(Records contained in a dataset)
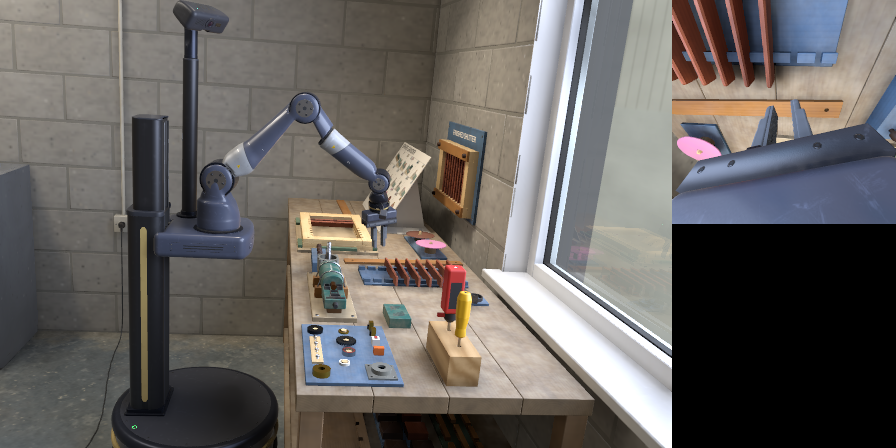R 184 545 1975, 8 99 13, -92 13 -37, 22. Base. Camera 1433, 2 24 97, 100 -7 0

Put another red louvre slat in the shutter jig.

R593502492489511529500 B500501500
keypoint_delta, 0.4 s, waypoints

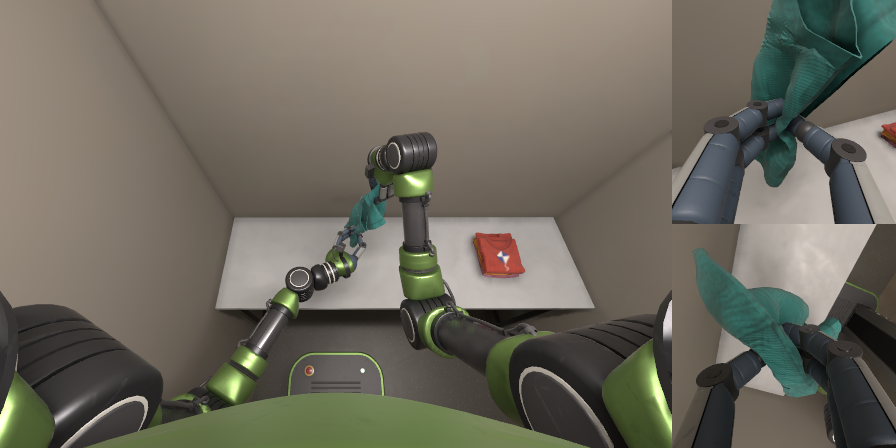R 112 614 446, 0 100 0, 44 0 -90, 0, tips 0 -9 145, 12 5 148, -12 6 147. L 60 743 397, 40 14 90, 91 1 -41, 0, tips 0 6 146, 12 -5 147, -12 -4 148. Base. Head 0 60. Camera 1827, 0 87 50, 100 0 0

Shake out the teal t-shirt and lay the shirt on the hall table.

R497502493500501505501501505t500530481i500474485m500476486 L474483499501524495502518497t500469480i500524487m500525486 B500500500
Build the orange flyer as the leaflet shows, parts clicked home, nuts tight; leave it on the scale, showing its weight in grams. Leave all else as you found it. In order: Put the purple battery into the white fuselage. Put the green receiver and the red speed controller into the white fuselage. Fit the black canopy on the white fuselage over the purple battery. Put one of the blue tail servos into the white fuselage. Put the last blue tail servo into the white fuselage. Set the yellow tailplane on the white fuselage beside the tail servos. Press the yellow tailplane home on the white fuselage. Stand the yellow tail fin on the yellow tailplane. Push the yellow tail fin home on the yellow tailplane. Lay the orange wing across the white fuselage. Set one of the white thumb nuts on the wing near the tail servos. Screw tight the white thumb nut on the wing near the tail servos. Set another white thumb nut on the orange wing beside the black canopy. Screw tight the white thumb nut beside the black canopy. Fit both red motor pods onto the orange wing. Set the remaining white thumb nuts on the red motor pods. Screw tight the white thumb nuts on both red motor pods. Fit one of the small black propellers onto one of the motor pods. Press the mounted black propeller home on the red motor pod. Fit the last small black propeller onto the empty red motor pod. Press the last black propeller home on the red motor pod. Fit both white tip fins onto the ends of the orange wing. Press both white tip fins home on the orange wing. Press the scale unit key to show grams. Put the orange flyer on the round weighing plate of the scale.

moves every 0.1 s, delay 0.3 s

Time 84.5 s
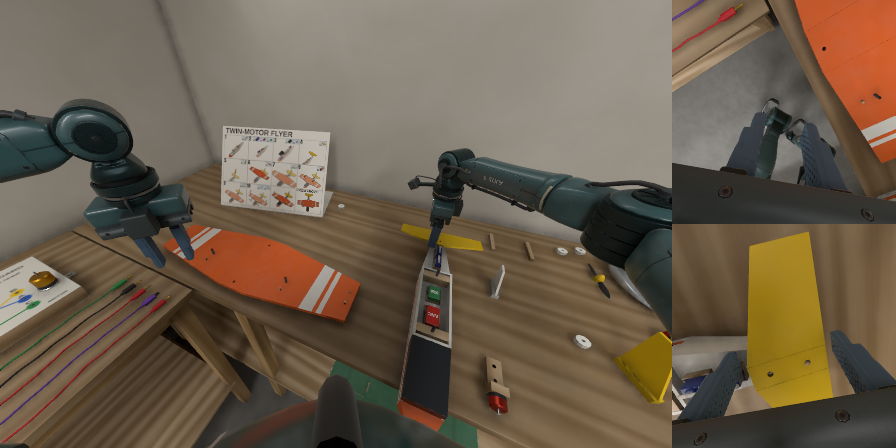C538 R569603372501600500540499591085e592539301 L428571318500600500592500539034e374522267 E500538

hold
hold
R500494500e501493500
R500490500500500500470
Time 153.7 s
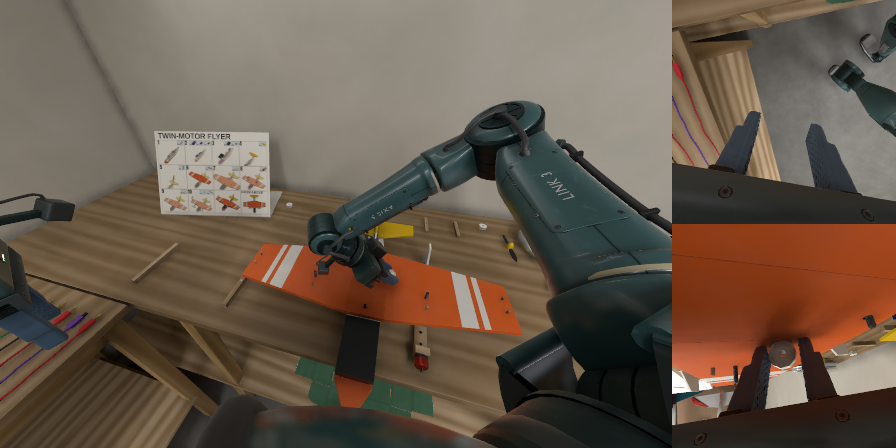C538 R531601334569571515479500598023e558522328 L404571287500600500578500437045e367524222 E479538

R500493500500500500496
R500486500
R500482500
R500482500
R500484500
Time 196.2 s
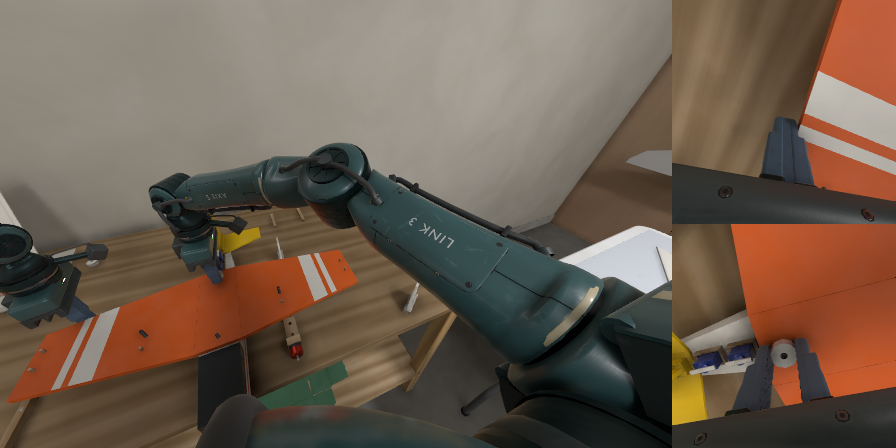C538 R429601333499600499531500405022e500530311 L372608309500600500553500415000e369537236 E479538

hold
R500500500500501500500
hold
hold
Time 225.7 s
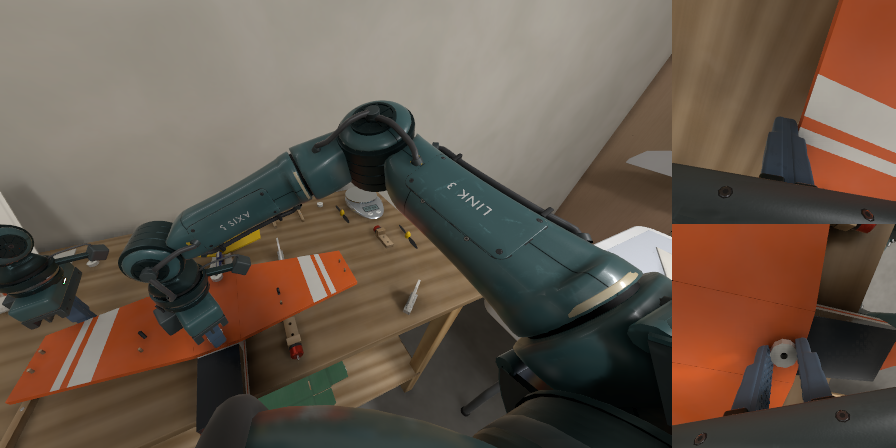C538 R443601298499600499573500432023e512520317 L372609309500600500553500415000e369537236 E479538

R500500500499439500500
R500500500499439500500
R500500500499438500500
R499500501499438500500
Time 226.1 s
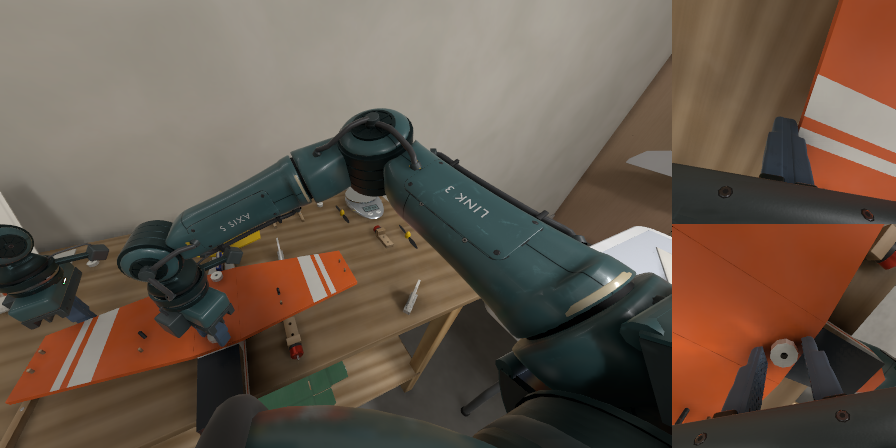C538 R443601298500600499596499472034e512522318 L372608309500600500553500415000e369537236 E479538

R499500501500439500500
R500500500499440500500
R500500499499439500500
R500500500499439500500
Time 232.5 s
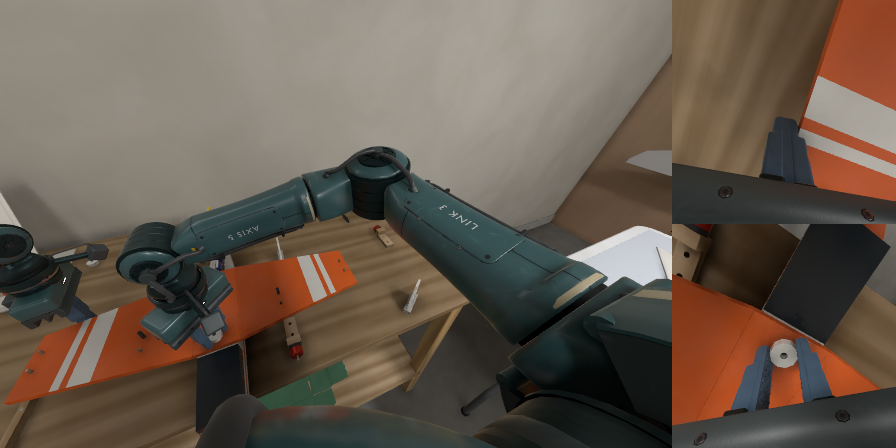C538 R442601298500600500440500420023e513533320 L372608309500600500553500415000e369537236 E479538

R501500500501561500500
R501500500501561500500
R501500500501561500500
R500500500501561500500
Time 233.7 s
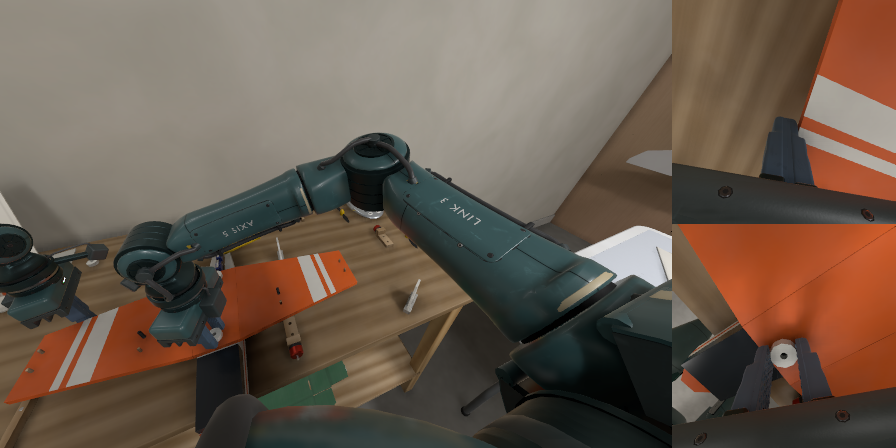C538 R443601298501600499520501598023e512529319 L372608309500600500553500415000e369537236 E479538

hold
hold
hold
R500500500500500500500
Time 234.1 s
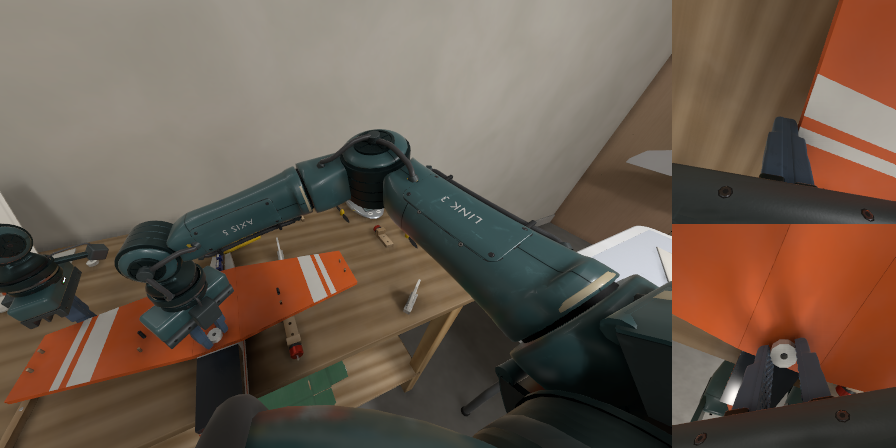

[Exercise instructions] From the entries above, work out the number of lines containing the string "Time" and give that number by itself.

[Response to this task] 8